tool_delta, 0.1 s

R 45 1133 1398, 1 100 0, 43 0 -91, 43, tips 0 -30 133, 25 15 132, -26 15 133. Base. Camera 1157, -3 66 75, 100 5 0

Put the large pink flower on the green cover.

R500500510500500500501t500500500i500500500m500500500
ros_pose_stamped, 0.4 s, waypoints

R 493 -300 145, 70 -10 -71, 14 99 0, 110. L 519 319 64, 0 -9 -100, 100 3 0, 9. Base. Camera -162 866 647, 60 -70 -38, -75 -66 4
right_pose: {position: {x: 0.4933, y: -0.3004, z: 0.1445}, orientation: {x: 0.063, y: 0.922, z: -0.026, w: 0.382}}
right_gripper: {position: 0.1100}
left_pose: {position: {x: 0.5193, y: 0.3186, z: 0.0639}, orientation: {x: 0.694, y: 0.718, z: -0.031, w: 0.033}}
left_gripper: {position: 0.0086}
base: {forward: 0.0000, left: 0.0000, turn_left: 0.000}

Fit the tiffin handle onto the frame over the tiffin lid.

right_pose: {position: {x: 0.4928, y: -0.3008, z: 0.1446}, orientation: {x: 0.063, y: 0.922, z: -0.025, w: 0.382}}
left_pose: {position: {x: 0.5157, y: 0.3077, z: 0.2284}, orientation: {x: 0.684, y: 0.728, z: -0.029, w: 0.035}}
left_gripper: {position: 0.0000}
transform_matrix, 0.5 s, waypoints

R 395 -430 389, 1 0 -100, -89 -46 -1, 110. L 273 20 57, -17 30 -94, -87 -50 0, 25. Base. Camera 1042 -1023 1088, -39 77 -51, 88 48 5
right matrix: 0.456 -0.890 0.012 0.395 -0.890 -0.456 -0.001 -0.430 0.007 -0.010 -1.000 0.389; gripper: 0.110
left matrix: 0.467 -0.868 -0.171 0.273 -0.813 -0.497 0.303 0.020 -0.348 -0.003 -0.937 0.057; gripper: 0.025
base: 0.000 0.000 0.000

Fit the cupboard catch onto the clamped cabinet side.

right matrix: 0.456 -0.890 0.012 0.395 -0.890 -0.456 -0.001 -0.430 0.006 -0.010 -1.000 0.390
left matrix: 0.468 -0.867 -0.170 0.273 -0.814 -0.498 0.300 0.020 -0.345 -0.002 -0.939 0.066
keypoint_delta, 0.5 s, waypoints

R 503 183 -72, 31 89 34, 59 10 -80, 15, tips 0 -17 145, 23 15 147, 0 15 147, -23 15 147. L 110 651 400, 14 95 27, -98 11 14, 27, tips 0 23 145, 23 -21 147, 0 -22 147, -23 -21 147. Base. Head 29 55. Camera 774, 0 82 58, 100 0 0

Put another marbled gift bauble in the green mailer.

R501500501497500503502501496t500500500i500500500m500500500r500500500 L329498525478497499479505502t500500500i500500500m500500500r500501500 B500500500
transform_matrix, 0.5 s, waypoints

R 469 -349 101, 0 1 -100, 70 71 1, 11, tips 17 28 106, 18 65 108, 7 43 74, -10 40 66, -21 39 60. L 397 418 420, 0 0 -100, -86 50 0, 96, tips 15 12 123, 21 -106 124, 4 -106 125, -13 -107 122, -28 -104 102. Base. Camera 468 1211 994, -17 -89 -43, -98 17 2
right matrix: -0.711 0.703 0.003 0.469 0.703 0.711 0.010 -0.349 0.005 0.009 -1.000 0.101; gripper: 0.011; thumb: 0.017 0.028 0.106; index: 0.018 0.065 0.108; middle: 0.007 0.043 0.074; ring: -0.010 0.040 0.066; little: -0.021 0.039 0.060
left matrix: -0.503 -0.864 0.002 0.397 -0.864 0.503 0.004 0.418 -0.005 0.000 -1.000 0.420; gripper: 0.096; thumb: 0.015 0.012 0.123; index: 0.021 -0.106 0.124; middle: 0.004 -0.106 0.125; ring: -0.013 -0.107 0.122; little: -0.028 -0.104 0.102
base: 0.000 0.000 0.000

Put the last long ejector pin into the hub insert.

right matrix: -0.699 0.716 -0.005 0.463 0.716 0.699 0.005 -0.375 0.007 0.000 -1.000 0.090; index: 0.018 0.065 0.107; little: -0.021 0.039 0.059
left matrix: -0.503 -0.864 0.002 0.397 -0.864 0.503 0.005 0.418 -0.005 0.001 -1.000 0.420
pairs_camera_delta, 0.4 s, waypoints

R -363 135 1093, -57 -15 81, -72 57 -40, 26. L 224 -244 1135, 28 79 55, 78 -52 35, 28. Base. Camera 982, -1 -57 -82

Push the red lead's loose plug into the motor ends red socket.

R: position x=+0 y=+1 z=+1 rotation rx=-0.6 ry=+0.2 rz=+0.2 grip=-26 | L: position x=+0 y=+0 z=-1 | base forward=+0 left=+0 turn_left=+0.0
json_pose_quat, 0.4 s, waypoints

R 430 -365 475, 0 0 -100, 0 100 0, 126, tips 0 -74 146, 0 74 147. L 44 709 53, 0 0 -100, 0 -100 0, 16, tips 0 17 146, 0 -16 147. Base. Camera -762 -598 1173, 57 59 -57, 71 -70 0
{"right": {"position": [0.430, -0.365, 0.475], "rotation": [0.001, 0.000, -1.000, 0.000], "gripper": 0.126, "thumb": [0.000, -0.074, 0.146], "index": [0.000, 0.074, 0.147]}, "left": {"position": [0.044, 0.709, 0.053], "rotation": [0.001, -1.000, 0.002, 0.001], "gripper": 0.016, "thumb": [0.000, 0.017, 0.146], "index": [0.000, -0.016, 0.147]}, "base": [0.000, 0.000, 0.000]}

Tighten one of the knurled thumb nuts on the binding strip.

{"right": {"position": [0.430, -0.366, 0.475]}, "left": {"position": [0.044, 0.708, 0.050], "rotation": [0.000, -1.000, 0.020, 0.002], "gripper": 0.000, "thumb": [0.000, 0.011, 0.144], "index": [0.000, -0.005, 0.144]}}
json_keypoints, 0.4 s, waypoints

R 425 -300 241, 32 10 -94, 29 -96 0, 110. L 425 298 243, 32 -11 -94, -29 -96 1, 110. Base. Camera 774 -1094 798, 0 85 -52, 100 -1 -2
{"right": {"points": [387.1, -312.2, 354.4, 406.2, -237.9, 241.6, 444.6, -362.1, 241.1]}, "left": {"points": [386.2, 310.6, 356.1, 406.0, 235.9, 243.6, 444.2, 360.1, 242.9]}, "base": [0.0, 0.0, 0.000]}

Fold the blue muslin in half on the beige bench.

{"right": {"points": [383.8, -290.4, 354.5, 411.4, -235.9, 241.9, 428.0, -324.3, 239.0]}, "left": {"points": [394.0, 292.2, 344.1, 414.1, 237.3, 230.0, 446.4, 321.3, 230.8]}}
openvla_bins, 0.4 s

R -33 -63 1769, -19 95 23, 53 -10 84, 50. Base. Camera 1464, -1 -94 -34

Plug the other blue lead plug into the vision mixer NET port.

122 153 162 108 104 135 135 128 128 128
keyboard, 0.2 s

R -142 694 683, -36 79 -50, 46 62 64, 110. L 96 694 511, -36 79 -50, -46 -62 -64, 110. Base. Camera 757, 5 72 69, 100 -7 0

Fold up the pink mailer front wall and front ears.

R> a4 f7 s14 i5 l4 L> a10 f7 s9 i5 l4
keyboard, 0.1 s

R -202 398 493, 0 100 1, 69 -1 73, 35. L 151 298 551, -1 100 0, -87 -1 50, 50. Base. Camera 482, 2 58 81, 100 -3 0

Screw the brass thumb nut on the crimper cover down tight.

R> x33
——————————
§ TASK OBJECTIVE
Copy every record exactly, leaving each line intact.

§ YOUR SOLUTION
tool_delta, 0.1 s

R 45 1133 1398, 1 100 0, 43 0 -91, 43, tips 0 -30 133, 25 15 132, -26 15 133. Base. Camera 1157, -3 66 75, 100 5 0

Put the large pink flower on the green cover.

R500500510500500500501t500500500i500500500m500500500
ros_pose_stamped, 0.4 s, waypoints

R 493 -300 145, 70 -10 -71, 14 99 0, 110. L 519 319 64, 0 -9 -100, 100 3 0, 9. Base. Camera -162 866 647, 60 -70 -38, -75 -66 4
right_pose: {position: {x: 0.4933, y: -0.3004, z: 0.1445}, orientation: {x: 0.063, y: 0.922, z: -0.026, w: 0.382}}
right_gripper: {position: 0.1100}
left_pose: {position: {x: 0.5193, y: 0.3186, z: 0.0639}, orientation: {x: 0.694, y: 0.718, z: -0.031, w: 0.033}}
left_gripper: {position: 0.0086}
base: {forward: 0.0000, left: 0.0000, turn_left: 0.000}

Fit the tiffin handle onto the frame over the tiffin lid.

right_pose: {position: {x: 0.4928, y: -0.3008, z: 0.1446}, orientation: {x: 0.063, y: 0.922, z: -0.025, w: 0.382}}
left_pose: {position: {x: 0.5157, y: 0.3077, z: 0.2284}, orientation: {x: 0.684, y: 0.728, z: -0.029, w: 0.035}}
left_gripper: {position: 0.0000}
transform_matrix, 0.5 s, waypoints

R 395 -430 389, 1 0 -100, -89 -46 -1, 110. L 273 20 57, -17 30 -94, -87 -50 0, 25. Base. Camera 1042 -1023 1088, -39 77 -51, 88 48 5
right matrix: 0.456 -0.890 0.012 0.395 -0.890 -0.456 -0.001 -0.430 0.007 -0.010 -1.000 0.389; gripper: 0.110
left matrix: 0.467 -0.868 -0.171 0.273 -0.813 -0.497 0.303 0.020 -0.348 -0.003 -0.937 0.057; gripper: 0.025
base: 0.000 0.000 0.000

Fit the cupboard catch onto the clamped cabinet side.

right matrix: 0.456 -0.890 0.012 0.395 -0.890 -0.456 -0.001 -0.430 0.006 -0.010 -1.000 0.390
left matrix: 0.468 -0.867 -0.170 0.273 -0.814 -0.498 0.300 0.020 -0.345 -0.002 -0.939 0.066
keypoint_delta, 0.5 s, waypoints

R 503 183 -72, 31 89 34, 59 10 -80, 15, tips 0 -17 145, 23 15 147, 0 15 147, -23 15 147. L 110 651 400, 14 95 27, -98 11 14, 27, tips 0 23 145, 23 -21 147, 0 -22 147, -23 -21 147. Base. Head 29 55. Camera 774, 0 82 58, 100 0 0

Put another marbled gift bauble in the green mailer.

R501500501497500503502501496t500500500i500500500m500500500r500500500 L329498525478497499479505502t500500500i500500500m500500500r500501500 B500500500
transform_matrix, 0.5 s, waypoints

R 469 -349 101, 0 1 -100, 70 71 1, 11, tips 17 28 106, 18 65 108, 7 43 74, -10 40 66, -21 39 60. L 397 418 420, 0 0 -100, -86 50 0, 96, tips 15 12 123, 21 -106 124, 4 -106 125, -13 -107 122, -28 -104 102. Base. Camera 468 1211 994, -17 -89 -43, -98 17 2
right matrix: -0.711 0.703 0.003 0.469 0.703 0.711 0.010 -0.349 0.005 0.009 -1.000 0.101; gripper: 0.011; thumb: 0.017 0.028 0.106; index: 0.018 0.065 0.108; middle: 0.007 0.043 0.074; ring: -0.010 0.040 0.066; little: -0.021 0.039 0.060
left matrix: -0.503 -0.864 0.002 0.397 -0.864 0.503 0.004 0.418 -0.005 0.000 -1.000 0.420; gripper: 0.096; thumb: 0.015 0.012 0.123; index: 0.021 -0.106 0.124; middle: 0.004 -0.106 0.125; ring: -0.013 -0.107 0.122; little: -0.028 -0.104 0.102
base: 0.000 0.000 0.000

Put the last long ejector pin into the hub insert.

right matrix: -0.699 0.716 -0.005 0.463 0.716 0.699 0.005 -0.375 0.007 0.000 -1.000 0.090; index: 0.018 0.065 0.107; little: -0.021 0.039 0.059
left matrix: -0.503 -0.864 0.002 0.397 -0.864 0.503 0.005 0.418 -0.005 0.001 -1.000 0.420
pairs_camera_delta, 0.4 s, waypoints

R -363 135 1093, -57 -15 81, -72 57 -40, 26. L 224 -244 1135, 28 79 55, 78 -52 35, 28. Base. Camera 982, -1 -57 -82

Push the red lead's loose plug into the motor ends red socket.

R: position x=+0 y=+1 z=+1 rotation rx=-0.6 ry=+0.2 rz=+0.2 grip=-26 | L: position x=+0 y=+0 z=-1 | base forward=+0 left=+0 turn_left=+0.0
json_pose_quat, 0.4 s, waypoints

R 430 -365 475, 0 0 -100, 0 100 0, 126, tips 0 -74 146, 0 74 147. L 44 709 53, 0 0 -100, 0 -100 0, 16, tips 0 17 146, 0 -16 147. Base. Camera -762 -598 1173, 57 59 -57, 71 -70 0
{"right": {"position": [0.430, -0.365, 0.475], "rotation": [0.001, 0.000, -1.000, 0.000], "gripper": 0.126, "thumb": [0.000, -0.074, 0.146], "index": [0.000, 0.074, 0.147]}, "left": {"position": [0.044, 0.709, 0.053], "rotation": [0.001, -1.000, 0.002, 0.001], "gripper": 0.016, "thumb": [0.000, 0.017, 0.146], "index": [0.000, -0.016, 0.147]}, "base": [0.000, 0.000, 0.000]}

Tighten one of the knurled thumb nuts on the binding strip.

{"right": {"position": [0.430, -0.366, 0.475]}, "left": {"position": [0.044, 0.708, 0.050], "rotation": [0.000, -1.000, 0.020, 0.002], "gripper": 0.000, "thumb": [0.000, 0.011, 0.144], "index": [0.000, -0.005, 0.144]}}
json_keypoints, 0.4 s, waypoints

R 425 -300 241, 32 10 -94, 29 -96 0, 110. L 425 298 243, 32 -11 -94, -29 -96 1, 110. Base. Camera 774 -1094 798, 0 85 -52, 100 -1 -2
{"right": {"points": [387.1, -312.2, 354.4, 406.2, -237.9, 241.6, 444.6, -362.1, 241.1]}, "left": {"points": [386.2, 310.6, 356.1, 406.0, 235.9, 243.6, 444.2, 360.1, 242.9]}, "base": [0.0, 0.0, 0.000]}

Fold the blue muslin in half on the beige bench.

{"right": {"points": [383.8, -290.4, 354.5, 411.4, -235.9, 241.9, 428.0, -324.3, 239.0]}, "left": {"points": [394.0, 292.2, 344.1, 414.1, 237.3, 230.0, 446.4, 321.3, 230.8]}}
openvla_bins, 0.4 s

R -33 -63 1769, -19 95 23, 53 -10 84, 50. Base. Camera 1464, -1 -94 -34

Plug the other blue lead plug into the vision mixer NET port.

122 153 162 108 104 135 135 128 128 128
keyboard, 0.2 s

R -142 694 683, -36 79 -50, 46 62 64, 110. L 96 694 511, -36 79 -50, -46 -62 -64, 110. Base. Camera 757, 5 72 69, 100 -7 0

Fold up the pink mailer front wall and front ears.

R> a4 f7 s14 i5 l4 L> a10 f7 s9 i5 l4
keyboard, 0.1 s

R -202 398 493, 0 100 1, 69 -1 73, 35. L 151 298 551, -1 100 0, -87 -1 50, 50. Base. Camera 482, 2 58 81, 100 -3 0

Screw the brass thumb nut on the crimper cover down tight.

R> x33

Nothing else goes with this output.